For testing one has to run the following test on a SMP box:
1) Do insmod/rmmod "dummy.o" network driver in a forever loop.
2) Parallely do "find /sys/class/net | xargs cat" also in a forever loop.
Please build kernel with this sysfs patch from -mm1 tree before running
this test:
http://www.kernel.org/pub/linux/kernel/people/akpm/patches/2.6/2.6.1-rc2/2.6.1-rc2-mm1/broken-out/sysfs_remove_dir-vs-dcache_readdir-race-fix.patch
In -rc2 you get following while running the above two things after some time.
Badness in kobject_get at lib/kobject.c:439
Call Trace:
[<c024060d>] kobject_get+0x4d/0x4f
[<c0195937>] check_perm+0x20/0x17d
[<c015d833>] get_empty_filp+0x75/0xf8
[<c0195a94>] sysfs_open_file+0x0/0x5
[<c015b9b5>] dentry_open+0x13b/0x1e1
[<c015b878>] filp_open+0x67/0x69
[<c015bde9>] sys_open+0x5b/0x8b
[<c010af3d>] sysenter_past_esp+0x52/0x71
I think things can go worse, like in check_perm()
static int check_perm(struct inode * inode, struct file * file)
{
struct kobject * kobj = kobject_get(file->f_dentry->d_parent->d_fsdata);
....
d_fsdata could be pointing to a already freed kobject.
-------------------------------------------------------------------------------
o The following pins the kobject when sysfs assigns dentry and inode to
the kobject.

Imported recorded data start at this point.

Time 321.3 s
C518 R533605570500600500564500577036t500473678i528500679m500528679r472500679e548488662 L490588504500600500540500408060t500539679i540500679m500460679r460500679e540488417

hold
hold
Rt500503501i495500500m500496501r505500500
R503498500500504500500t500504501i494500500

This ensures that kobject is alive during the life time of
the dentry and inode, and people holding ref. to the dentry can access the
kobject without any problems.
o The ref. taken for the kobject is released through dentry->d_op->d_iput()
call when the dentry ref. count drops to zero and it is being freed. For
this sysfs_dentry_operations is introduced.
fs/sysfs/dir.c | 15 ++++++++++++++-
1 files changed, 14 insertions(+), 1 deletion(-)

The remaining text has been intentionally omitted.